Researchers from the genomics arm of the University of Padua’s CRIBI Biotechnology Center have developed a web-based platform, dubbed QueryOR, that helps users annotate variant data from human exome sequencing projects to identify likely disease-causing genes.
QueryOR’s developers presented the tool during a poster session at Cold Spring Harbor Laboratory’s Personal Genomes & Medical Genomics meeting held last month.
Usually, “when you do exome or whole-genome analysis you find so many different SNPs,” some of which aren’t present in reference genomes, Alessandro Vezzi, team leader of CRIBI’s functional genomics group and one of QueryOR’s developers, told BioInform. “The question is how to make sense of all the data,” he said.
QueryOR uses information from public resources like the Single Nucleotide Polymorphism Database and Ensembl to associate genetic variations with the pathology or phenotype being studied. It also links to external resources such as the Variant Effect Predictor, which provides the SIFT and PolyPhen scores for each variant.
Prior to using QueryOR, scientists doing genome or exome resequencing projects can use any software of their choice to perform basic mapping steps and to call variants, Claudio Forcato, a doctoral student in agrobiotechnology at the University of Padua and co-developer of the platform, explained to BioInform.

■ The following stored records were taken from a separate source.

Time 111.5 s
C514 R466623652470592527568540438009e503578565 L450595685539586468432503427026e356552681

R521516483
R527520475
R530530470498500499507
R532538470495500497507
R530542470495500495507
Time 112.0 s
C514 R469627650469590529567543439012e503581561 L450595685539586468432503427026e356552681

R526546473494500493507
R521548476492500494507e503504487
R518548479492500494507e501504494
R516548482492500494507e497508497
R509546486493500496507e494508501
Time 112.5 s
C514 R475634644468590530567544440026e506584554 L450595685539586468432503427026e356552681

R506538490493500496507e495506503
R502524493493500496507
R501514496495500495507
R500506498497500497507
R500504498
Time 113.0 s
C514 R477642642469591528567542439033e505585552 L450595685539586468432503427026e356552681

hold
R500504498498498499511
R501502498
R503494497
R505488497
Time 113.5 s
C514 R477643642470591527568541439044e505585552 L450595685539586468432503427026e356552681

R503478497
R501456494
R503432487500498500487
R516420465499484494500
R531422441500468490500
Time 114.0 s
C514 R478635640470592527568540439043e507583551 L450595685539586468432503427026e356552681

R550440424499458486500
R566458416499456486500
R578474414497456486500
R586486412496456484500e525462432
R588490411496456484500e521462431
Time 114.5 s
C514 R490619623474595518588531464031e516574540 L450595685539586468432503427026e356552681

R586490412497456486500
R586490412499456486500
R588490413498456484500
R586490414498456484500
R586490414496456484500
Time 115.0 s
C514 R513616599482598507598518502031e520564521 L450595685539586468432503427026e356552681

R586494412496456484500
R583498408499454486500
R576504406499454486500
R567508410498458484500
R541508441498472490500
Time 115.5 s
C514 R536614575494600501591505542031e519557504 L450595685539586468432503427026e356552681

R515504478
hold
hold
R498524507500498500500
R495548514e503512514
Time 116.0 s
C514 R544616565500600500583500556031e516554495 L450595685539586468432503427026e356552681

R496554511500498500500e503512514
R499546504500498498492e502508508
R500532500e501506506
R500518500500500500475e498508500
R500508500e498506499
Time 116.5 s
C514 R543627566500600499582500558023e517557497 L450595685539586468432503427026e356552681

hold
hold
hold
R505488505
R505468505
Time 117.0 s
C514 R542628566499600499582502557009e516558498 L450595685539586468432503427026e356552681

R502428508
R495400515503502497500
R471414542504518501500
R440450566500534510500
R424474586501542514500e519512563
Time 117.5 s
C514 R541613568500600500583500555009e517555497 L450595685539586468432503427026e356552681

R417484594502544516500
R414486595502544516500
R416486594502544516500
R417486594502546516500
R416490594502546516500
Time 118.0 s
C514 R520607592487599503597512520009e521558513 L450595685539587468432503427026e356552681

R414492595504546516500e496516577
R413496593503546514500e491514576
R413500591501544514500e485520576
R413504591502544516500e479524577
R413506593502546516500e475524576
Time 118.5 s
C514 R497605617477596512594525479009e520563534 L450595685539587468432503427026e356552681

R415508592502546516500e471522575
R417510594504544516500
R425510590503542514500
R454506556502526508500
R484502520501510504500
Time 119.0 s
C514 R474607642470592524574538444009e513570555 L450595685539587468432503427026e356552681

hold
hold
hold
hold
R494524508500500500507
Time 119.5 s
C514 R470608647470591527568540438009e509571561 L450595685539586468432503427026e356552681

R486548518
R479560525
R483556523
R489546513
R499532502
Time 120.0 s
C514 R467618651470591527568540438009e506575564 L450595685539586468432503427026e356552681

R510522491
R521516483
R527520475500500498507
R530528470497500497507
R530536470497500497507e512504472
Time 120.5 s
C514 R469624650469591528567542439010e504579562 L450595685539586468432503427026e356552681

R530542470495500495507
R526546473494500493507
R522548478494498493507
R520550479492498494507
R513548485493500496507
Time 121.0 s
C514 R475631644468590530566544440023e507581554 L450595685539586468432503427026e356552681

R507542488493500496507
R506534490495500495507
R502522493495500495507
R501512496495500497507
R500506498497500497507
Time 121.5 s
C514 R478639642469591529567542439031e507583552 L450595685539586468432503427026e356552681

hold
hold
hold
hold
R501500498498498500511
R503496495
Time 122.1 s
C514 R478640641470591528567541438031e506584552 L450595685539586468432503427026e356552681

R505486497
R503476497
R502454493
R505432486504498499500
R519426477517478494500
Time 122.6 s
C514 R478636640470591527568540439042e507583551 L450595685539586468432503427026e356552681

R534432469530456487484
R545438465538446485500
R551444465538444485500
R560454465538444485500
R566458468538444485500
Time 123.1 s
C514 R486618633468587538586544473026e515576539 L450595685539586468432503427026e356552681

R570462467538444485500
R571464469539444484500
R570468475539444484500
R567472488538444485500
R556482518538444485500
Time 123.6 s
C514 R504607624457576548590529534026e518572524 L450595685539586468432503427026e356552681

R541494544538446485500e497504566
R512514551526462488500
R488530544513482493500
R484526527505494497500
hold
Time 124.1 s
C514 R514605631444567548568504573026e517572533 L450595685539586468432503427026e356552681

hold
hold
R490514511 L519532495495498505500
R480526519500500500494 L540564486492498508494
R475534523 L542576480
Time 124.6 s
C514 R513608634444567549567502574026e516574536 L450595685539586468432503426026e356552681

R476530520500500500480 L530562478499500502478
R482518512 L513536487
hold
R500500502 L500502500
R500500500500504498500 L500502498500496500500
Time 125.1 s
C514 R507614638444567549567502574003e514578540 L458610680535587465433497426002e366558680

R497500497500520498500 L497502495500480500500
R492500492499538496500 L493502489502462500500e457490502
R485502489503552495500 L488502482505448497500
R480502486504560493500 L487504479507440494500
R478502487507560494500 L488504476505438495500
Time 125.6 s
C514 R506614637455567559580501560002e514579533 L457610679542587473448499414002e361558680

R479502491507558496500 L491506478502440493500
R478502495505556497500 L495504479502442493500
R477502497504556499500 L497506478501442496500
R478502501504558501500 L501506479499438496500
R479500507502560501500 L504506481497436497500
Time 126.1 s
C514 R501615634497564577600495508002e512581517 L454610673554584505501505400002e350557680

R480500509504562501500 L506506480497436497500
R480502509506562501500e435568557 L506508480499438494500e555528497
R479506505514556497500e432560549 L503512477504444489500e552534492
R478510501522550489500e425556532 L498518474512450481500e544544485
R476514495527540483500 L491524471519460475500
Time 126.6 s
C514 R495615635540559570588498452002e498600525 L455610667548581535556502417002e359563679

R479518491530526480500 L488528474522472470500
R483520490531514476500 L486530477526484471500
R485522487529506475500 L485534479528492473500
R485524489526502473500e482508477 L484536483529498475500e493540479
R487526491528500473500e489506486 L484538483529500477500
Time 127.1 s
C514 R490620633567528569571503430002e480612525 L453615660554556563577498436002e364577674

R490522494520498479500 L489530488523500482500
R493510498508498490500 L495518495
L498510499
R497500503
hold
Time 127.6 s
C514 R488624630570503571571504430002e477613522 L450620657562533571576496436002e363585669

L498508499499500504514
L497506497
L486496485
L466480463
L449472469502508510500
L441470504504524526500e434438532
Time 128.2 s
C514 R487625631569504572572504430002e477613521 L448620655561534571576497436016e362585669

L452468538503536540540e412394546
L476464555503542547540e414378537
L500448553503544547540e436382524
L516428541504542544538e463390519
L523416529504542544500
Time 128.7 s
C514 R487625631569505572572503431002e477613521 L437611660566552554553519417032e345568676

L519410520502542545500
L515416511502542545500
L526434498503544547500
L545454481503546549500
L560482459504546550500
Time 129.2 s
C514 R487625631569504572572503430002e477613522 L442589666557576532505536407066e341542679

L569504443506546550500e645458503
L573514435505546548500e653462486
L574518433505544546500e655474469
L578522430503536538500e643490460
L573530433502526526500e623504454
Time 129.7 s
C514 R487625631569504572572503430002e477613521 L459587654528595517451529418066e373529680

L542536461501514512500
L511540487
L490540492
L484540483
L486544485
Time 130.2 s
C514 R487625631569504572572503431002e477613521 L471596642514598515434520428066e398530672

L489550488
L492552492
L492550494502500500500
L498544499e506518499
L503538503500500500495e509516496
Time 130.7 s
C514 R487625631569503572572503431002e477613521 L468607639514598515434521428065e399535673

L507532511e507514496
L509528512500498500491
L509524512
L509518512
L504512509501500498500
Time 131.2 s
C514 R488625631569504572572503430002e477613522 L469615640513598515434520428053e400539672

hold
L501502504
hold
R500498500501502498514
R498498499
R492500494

Users then upload their VCF files to the QueryOR platform, select filtration criteria such as coverage, Phred score, or variant type, and then run advanced queries or cross-reference personal genomic data with disease ontologies and SNP frequencies, for example.
QueryOR returns results within a few hours, the developers said. It displays its findings in a matrix in which rows represent individual genes and columns represent the criteria selected in the previous steps.
These results include general information about the genes in question as well as a chart that provides the intron/exon structures of the gene transcripts along with the positions of the variants along the transcript.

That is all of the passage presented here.